Four (4/30, 13.3%) SARS survivors who exhibited PTSD in our cohort recovered during follow-up. Most subjects (23/28, 82.1%) who were diagnosed with PTSD at the beginning of our study retained the diagnosis through the end of the study, suggesting that the median recovery time of this cohort is more than 46 months. The score on IES in subjects with PTSD showed the same trends, with only a slight decrease over time (Table 3, Table 4). This is consistent with other studies, including the 1996 Detroit Area Survey of Trauma, where the median time for PTSD to remit was 24.9 months and where in more than one third of cases PTSD persisted for more than 60 months. Previous research suggests that PTSD persists longer in women (median duration is 48.1 months) than in men (12.0 months) and persists longer in cases resulting from traumas experienced directly (median duration is 48.1 months) compared with learning about traumas to a loved one or the sudden unexpected death of a loved one (12.1 months) [49]. Subjects in our study were SARS survivors who experienced the trauma directly, and 67.1% were females, possibly explaining the long duration of PTSD in our group.

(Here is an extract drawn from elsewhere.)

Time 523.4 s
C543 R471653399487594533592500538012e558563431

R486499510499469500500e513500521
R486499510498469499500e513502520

As shown by linear mixed-effects modeling, after excluding the effect of time and PTSD×Time interaction variables, compared with subjects with no PTSD, subjects given a diagnosis of PTSD had significantly higher scores on IES, SAS, SDS, SCL-90 and SDSS and a significantly lower score on SF-36 (Table 4). These findings suggest that the impact of PTSD was severe and persistent in our cohort, adversely affecting not only mental but also physical health. These results are consistent with findings in the studies of survivors of acute respiratory distress syndrome [50] and of general intensive care unit survivors [51]. Symptoms of PTSD in those survivors were associated with lower quality of life, and physical outcomes were significantly impacted by the presence of PTSD [51], [52].

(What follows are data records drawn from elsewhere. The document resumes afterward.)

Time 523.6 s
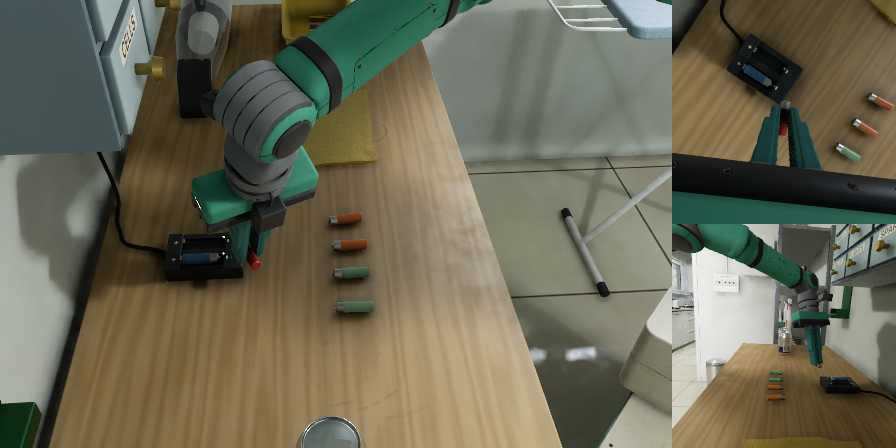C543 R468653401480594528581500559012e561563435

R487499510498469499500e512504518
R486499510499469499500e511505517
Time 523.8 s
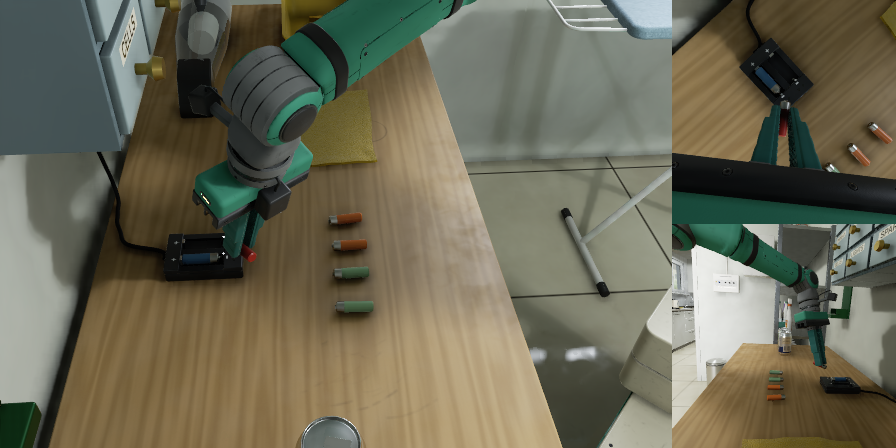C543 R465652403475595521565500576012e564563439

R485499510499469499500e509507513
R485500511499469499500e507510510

A traumatic event's severity, duration and physical proximity are the most important factors affecting the likelihood of developing PTSD [42]. In our cohort, while subjects from several inpatient SARS treatment facilities were enrolled, we have no data about their clinical course during active SARS infection. Chest radiography postdischarge may be an indirect indicator for the clinical severity of the disease. There was no significant difference between those with PTSD and those without PTSD on chest CT findings in T1. But the marginal significance (P=.060) suggested the necessity of larger sample size to clarify the correlation. The number of close relatives who suffered or died from SARS may be an important indicator of the event severity. FHN, a specific serious adverse medical outcome related to SARS treatment, may be a chronic stressor to these survivors. Subjects with PTSD were more likely to have FHN and to have higher numbers of close relatives who suffered and/or died from SARS than the no-PTSD group. These results supported the hypothesis we mentioned above.

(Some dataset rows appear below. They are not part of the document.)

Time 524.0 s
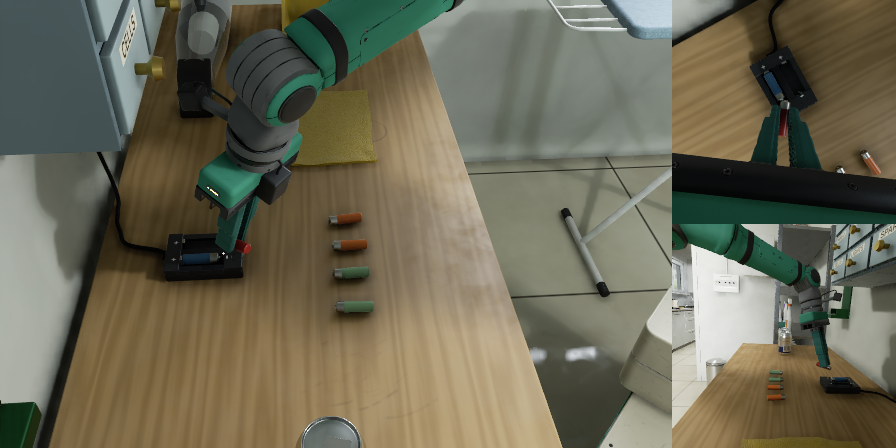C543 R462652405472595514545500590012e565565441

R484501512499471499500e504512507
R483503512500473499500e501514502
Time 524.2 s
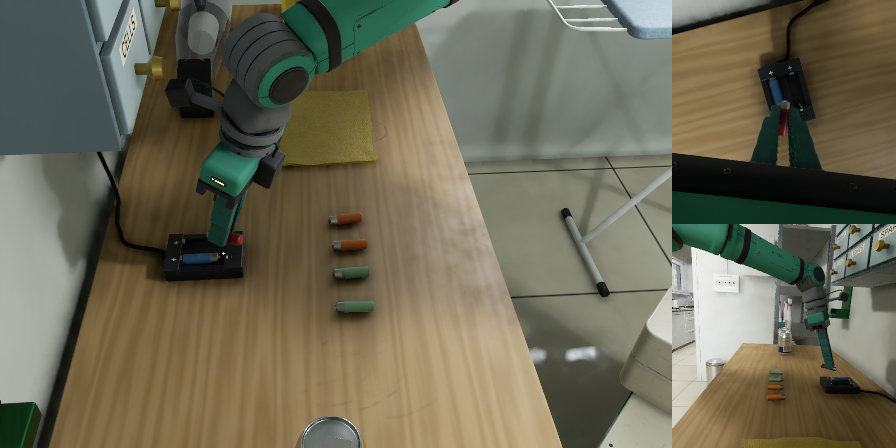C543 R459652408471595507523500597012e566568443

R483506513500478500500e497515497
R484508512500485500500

This study has several potential limitations, including primarily a limited sample size. The diagnosis of PTSD according to the criteria of DSM-IV [42] by a trained psychiatrist using a standardized interview technique may be regarded as the clinical “gold standard” for the measurement of PTSD. Therefore, the subjects were interviewed by an experienced psychiatrist in our cohort. Had we employed the Structured Clinical Interview for DSM-IV to establish the PTSD diagnosis, the criterion validity would have been greater. Third, our subjects came from several inpatient SARS treatment facilities, and data about subject's severity of SARS, treatment method and drug dose were unavailable for analysis.

Conclusion

PTSD could be detected in almost half of SARS survivors in the 4 years after successful medical treatment. Once established, PTSD tended to endure and had a significant deleterious impact in terms of both psychiatric symptoms and function. These findings suggest that attention to the psychological aftermath of severe infectious disease is warranted.